Coming back to checking the type of an object, As we mentioned that we can use Object.prototype.toString

if(Object.prototype.toString.call(arrayList) === '[object Array]') {
console.log('Array!');
}

If you are using jQuery then you can also used jQuery isArray method:

if($.isArray(arrayList)) {
console.log('Array');
} else {
console.log('Not an array');
}

FYI jQuery uses Object.prototype.toString.call internally to check whether an object is an array or not.

In modern browser, you can also use:

Array.isArray(arrayList);

Array.isArray is supported by Chrome 5, Firefox 4.0, IE 9, Opera 10.5 and Safari 5

What is undefined x 1 in JavaScript

var trees = [“redwood”, “bay”, “cedar”, “oak”, “maple”];
delete trees[3];

  • When you run the code above and do console.log(trees); in chrome developer console then you will get ["redwood", "bay", "cedar", undefined × 1, "maple"].
  • In the recent versions of Chrome you will see the word empty of undefined x 1.
  • When you run the same code in Firefox browser console then you will get ["redwood", "bay", "cedar", undefined, "maple"]

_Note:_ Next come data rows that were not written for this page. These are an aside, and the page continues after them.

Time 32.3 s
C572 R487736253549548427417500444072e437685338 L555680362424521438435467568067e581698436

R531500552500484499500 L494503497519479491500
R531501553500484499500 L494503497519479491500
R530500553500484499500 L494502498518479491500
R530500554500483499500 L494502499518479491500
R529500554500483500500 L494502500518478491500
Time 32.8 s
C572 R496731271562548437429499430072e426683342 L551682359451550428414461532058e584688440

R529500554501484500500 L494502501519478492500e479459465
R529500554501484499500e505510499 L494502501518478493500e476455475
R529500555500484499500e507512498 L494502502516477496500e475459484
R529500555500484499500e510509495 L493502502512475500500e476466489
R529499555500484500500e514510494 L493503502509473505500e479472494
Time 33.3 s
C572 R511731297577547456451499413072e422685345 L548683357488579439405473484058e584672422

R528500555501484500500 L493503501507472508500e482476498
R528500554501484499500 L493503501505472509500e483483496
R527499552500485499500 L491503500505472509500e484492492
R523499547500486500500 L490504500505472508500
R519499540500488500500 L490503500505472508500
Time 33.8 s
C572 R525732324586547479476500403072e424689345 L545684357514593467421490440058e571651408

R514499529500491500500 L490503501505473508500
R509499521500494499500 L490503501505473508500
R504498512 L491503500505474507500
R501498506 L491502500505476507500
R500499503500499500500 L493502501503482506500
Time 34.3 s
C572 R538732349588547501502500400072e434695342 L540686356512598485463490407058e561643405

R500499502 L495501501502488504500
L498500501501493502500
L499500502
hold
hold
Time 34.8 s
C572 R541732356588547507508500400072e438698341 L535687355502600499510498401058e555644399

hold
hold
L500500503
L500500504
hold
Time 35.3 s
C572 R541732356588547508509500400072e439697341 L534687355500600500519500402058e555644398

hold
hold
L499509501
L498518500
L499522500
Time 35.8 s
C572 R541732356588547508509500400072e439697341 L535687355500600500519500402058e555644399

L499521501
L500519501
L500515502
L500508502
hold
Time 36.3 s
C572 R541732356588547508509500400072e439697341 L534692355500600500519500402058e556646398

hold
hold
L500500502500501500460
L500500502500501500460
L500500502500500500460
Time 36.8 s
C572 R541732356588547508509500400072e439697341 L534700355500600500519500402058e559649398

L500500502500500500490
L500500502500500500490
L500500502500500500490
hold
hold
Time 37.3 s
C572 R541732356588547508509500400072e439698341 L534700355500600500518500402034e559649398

Clearly we can see that Chrome has its own way of displaying uninitialized index in arrays. However when you check trees[3] === undefined in any browser you will get similar output as true.

Note: Please remember that you need not check for the uninitialized index of the array in trees[3] === 'undefined × 1' it will give an error because 'undefined × 1' this is just way of displaying an uninitialized index of an array in chrome.